Em indivíduos saudáveis, a glicose jogada no sangue pela absorção de alimentos tem a entrada nas células garantida por um hormônio produzido no pâncreas, a insulina. A glicose será usada em inúmeros tecidos e órgãos para, principalmente, a produção de energia. Ao desenvolver o diabetes tipo 2, a pessoa se torna resistente à ação desse hormônio, e o açúcar passa a se acumular no sangue. Essa condição é irreversível e, muitas vezes, além do controle da alimentação, da prática de exercícios e de medicação, é preciso doses extras injetáveis de insulina para manter o organismo sob equilíbrio. Antes disso, no entanto, a grande maioria dos diabéticos desenvolveu o pré-diabetes, que anuncia a doença crônica e pode ser revertido sem medicação para a condição normal anterior.

Os resultados do estudo israelense conduzido por Lerner Nataly foram publicados no European Journal of General Practice. “Nosso estudo apoia a ideia de que o teste de A1c — usado hoje para diagnosticar o diabetes tipo 2 — também pode ser usado em um estágio muito cedo para rastrear a doença na população de alto risco, como pacientes com excesso de peso”, discorre o autor principal do trabalho. O teste de níveis de hemoglobina glicada (A1c) surgiu da necessidade de obter uma imagem dos níveis de glicose no sangue ao longo do tempo. Quando os níveis são altos, mais A1c é formado. Assim, o A1c serve como um biomarcador, indicando níveis médios de glicose no sangue ao longo de um período de dois a três meses, e tem sido muito utilizado para controlar o diabetes 2.

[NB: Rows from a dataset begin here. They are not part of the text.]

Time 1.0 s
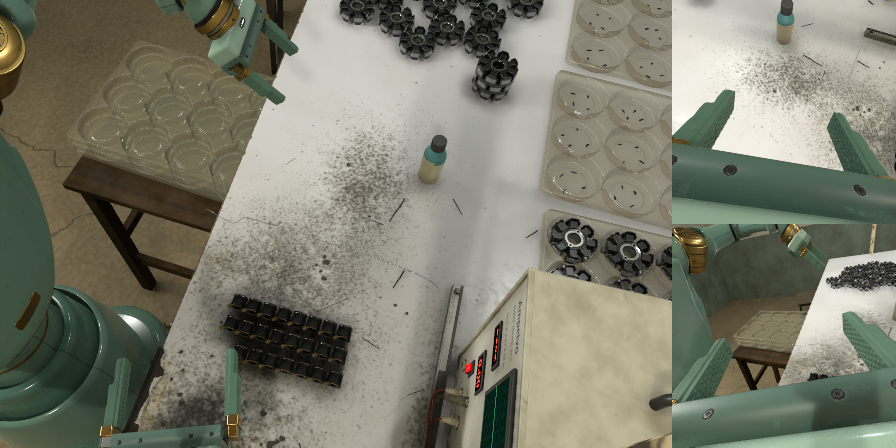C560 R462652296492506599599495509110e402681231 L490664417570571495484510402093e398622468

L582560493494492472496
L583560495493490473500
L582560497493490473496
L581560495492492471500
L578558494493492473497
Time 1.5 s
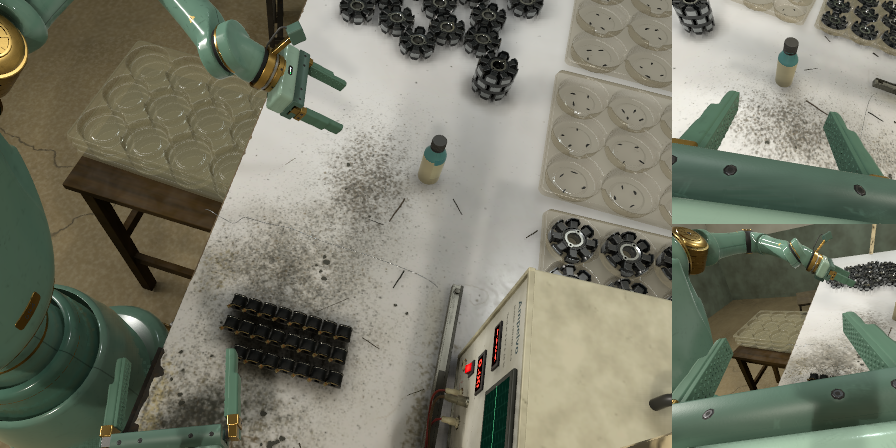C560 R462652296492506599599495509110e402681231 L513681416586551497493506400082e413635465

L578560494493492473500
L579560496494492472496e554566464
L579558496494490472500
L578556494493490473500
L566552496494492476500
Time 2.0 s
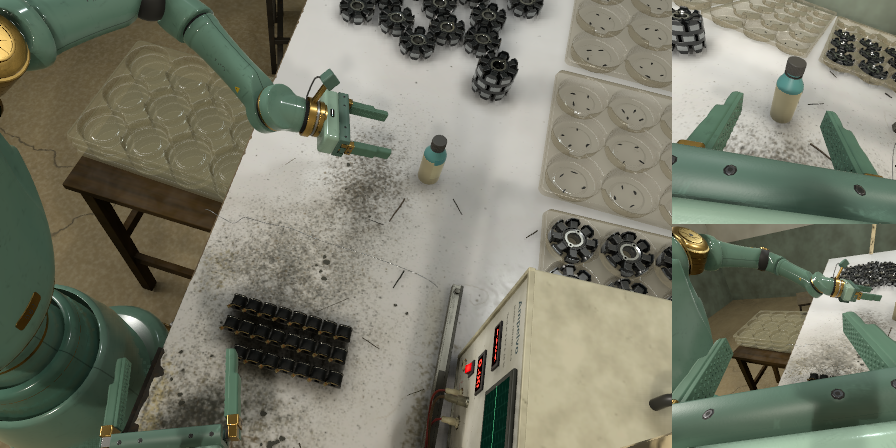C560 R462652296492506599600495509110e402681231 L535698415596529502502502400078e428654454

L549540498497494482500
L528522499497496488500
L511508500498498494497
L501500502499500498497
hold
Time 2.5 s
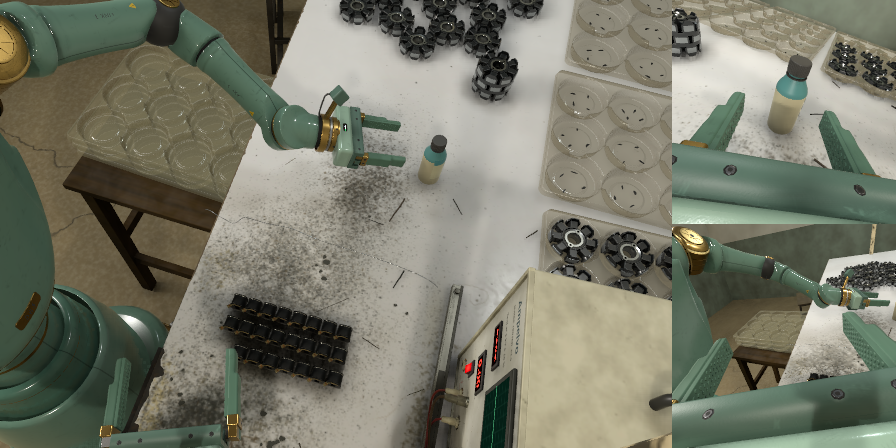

Para avaliar a capacidade do teste de A1c para triagem de diabetes em pacientes de alto risco, os pesquisadores analisaram o histórico médico de 10.201 pessoas que fizeram o exame na universidade entre 2002 e 2005. Eles descobriram que, em geral, 22,5% dos pacientes desenvolveram diabetes de cinco a oito anos. Pacientes com níveis de A1c próximos a 5,5% — abaixo do limite oficial para o diagnóstico de diabetes — foram significativamente mais propensos a desenvolver o diabetes do que aqueles com níveis abaixo de 5,5%. Cada 0,5% de aumento nos níveis de A1c duplica o risco de desenvolvimento da doença metabólica.

Chance de reversão
Ainda existe uma dificuldade em caracterizar quando o diabetes começa ou qual nível de glicose no sangue é capaz de provocar problemas ao organismo. Nos estágios iniciais, a doença não causa sintomas e são necessários alguns anos para surgirem complicações. Até 50% desses pacientes vai evoluir da condição de pré-diabetes para a doença em si. Por esse motivo, a preocupação em criar o maior número possível de ferramentas capazes de identificar quem está em risco. O estágio de pré-diabetes é especialmente importante por ser a única etapa da doença que ainda pode ser revertida ou mesmo retardar a evolução para a doença crônica e suas complicações.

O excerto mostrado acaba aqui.